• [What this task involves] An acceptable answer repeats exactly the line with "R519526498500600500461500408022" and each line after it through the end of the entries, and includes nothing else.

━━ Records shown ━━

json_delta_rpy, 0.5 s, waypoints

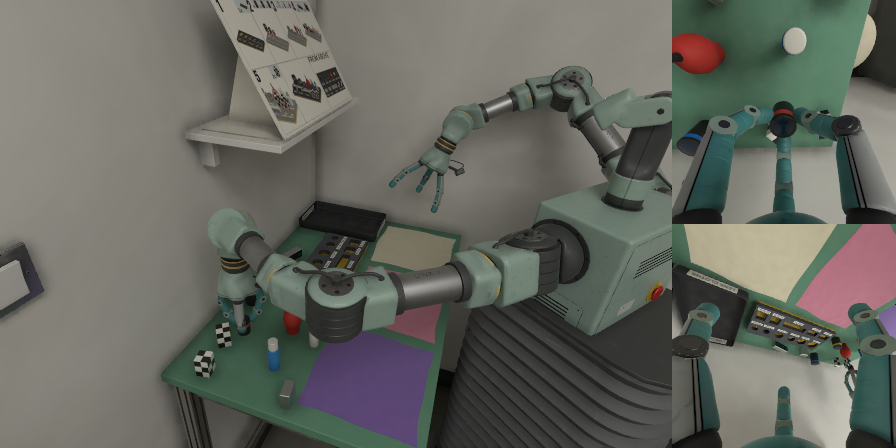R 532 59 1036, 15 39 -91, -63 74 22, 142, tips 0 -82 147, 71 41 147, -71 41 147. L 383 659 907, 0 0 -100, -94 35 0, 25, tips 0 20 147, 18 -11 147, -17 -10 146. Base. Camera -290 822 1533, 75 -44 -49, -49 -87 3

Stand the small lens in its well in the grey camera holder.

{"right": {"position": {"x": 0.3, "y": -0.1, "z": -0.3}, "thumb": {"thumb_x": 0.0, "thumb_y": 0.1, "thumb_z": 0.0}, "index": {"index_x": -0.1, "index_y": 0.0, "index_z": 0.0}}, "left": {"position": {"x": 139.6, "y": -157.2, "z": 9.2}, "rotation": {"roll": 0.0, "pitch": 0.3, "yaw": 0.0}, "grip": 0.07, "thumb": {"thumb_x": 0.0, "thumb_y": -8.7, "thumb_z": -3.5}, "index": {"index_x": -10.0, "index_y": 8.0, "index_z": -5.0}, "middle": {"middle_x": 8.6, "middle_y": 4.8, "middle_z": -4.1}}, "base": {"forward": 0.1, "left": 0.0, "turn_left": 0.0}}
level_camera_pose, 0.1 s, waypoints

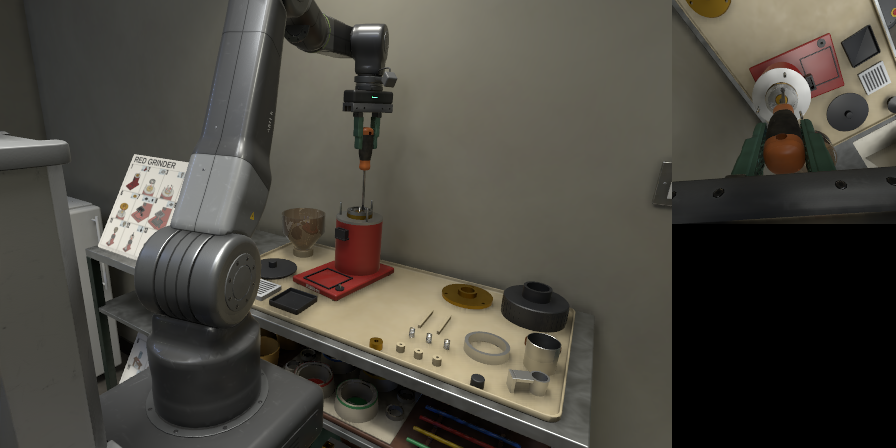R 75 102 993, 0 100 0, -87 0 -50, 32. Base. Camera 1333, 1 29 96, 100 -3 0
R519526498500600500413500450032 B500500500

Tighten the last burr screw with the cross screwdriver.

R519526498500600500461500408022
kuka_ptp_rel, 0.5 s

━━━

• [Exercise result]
R519526498500600500461500408022
kuka_ptp_rel, 0.5 s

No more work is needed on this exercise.